Where do all the new things come from and where do all the old things go to?

Looked up Ca n’en finit plus (“it never ends) looked up ‘mk‘ (internet slang), article on involvement of lightning strikes in producing life on earth. (Lightning strikes can create phosphorous, which is vital to life, and rare on Earth.) Proposition: that as Pentheus was to Dionysius you have been to Materialism — curb your ways, pick up your thyrsus, do honor to the new great god! Earbuds circling forehead like a tiara. Energy drinks, smart phones galore… Chorus: “people don’t want to be rich, people want things that are nice, a nice middle class existence, is all people want, the case worldwide, would you really quarrel with this and tell us we do wrong?” Pentheus: “does it make sense to entirely remodel a perfectly functional kitchen, redo the floors and the bathrooms while you’re at it? Where do all the new things come from and where do all the old things go to?” [Pentheus leaves stage to sound of hammering, drilling and the Latino station, hands to ears, comically pestered. Agave, Pentheus’ mother, enters the stage shortly after, carrying his severed head in one hand and samples for the backsplash in the other.] Why the desire to write a book?

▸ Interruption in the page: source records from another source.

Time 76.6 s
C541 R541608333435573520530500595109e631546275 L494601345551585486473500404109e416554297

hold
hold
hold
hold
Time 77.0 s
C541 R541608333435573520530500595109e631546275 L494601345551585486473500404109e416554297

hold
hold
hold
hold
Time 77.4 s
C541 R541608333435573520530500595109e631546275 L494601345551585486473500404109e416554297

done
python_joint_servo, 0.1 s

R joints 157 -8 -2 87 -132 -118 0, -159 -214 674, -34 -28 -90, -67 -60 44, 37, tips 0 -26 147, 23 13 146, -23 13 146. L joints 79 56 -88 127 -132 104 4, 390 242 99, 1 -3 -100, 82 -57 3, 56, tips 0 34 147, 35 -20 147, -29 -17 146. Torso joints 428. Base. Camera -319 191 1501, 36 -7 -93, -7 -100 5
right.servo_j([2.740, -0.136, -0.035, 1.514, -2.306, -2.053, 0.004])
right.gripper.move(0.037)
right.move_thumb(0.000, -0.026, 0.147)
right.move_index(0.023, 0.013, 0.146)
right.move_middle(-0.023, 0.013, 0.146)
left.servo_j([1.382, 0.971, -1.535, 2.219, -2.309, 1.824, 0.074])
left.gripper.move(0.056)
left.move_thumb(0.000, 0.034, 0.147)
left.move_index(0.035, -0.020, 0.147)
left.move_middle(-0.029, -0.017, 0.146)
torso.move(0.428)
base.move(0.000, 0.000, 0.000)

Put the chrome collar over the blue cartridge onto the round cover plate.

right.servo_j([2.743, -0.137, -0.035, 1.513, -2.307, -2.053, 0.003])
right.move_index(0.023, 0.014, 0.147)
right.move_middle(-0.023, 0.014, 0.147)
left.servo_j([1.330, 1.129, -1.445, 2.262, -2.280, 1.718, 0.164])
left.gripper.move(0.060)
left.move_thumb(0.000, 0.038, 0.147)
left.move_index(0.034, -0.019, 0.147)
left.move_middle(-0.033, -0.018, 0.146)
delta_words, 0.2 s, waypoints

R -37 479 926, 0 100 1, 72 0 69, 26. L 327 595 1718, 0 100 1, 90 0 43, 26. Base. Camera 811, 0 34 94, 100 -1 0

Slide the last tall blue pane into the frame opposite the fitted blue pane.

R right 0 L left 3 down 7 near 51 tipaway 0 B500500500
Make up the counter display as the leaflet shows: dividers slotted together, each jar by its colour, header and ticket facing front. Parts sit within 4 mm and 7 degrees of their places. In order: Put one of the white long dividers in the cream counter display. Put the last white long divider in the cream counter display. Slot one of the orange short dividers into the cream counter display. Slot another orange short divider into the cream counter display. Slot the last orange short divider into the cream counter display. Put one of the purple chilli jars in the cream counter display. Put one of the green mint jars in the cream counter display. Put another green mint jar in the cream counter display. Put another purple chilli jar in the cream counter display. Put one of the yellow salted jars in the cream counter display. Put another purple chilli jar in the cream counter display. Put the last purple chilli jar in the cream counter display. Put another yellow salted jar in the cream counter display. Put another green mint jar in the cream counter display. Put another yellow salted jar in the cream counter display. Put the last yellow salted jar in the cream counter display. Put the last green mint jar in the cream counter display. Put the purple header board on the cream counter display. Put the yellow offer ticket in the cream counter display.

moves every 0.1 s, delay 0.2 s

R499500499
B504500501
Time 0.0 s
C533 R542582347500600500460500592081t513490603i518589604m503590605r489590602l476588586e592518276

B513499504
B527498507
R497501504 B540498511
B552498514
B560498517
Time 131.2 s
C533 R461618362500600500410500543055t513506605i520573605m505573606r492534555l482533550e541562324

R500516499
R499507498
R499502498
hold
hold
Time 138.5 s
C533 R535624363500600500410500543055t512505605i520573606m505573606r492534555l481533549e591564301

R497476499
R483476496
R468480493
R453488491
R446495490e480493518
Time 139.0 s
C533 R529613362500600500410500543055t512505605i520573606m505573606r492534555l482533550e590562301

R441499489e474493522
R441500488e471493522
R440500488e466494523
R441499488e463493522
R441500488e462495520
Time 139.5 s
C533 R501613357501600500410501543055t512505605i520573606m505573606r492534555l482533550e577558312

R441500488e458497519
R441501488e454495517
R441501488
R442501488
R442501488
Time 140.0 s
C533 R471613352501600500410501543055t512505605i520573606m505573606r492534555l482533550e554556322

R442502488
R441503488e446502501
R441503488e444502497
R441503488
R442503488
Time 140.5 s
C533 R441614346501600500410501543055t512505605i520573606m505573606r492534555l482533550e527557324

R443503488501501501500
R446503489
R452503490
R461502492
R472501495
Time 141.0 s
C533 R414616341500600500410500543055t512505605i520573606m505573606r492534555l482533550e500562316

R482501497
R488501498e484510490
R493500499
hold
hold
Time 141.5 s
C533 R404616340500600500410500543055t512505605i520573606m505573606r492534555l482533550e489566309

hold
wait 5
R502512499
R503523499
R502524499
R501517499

It feels more virtuous than simply to “leave something behind you” or Faulkner’s “kilroy was here.” It is to make material and solid all that usually passes us as an apparently unseizable ether or fluid. Menelaus seizing Proteus, our own mortal life. “One might well question the necessity of that,” is thought, “but it would be better to do it in light of having written one’s book.”